It’s a late August afternoon and I am watching the traffic stream down Issaquah-Pine Lake Road toward its juncture at Issaquah-Fall City Road, where drivers can either peel off toward the center of town or keep going to the Issaquah Highlands.

The long convoy seems to roll on across a landscape that once epitomized the sublime pleasure of country living but is now in state of transition—or perhaps degeneration is more like it.

As a second-generation Southern Californian, in every passing car, SUV and oversized pickup truck I recognize the symptoms of the plague that eventually killed the quality of life for most of the residents in the Golden State. I know what the long streams of traffic represent, with each vehicle looking like cancer cells creeping along an increasingly clogged artery, moving between the tumors that are now sprouting across Northern Washington.

The Weapon of Mass Development is exploding in the Evergreen State to deadly effect.

Having spent much of the past three years in Issaquah, Bellevue and the surrounding communities, I’ve watched the pace, style and dynamic of development unfold in a manner that is strikingly reminiscent of the orgy of building that convulsed across and eventually consumed Southern California.

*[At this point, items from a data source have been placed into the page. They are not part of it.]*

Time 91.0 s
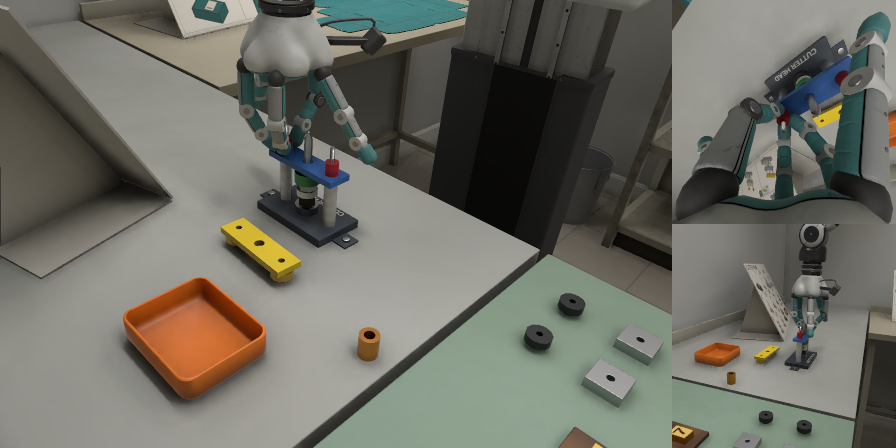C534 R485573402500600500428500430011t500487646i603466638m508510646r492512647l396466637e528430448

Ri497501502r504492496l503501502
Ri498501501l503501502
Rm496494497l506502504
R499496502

Standing in front of a growth of new homes in Sammamish that have been appropriately baptized with the now required euphemistic name, in this case ‘Symphony Ridge,’ I am once more struck by the Satanic majesty that shines bright when developers strip a hillside of trees and gut its flora to paint it over with cracker box homes jammed together and then sell it as a slice of the quality of life that they just killed a little more.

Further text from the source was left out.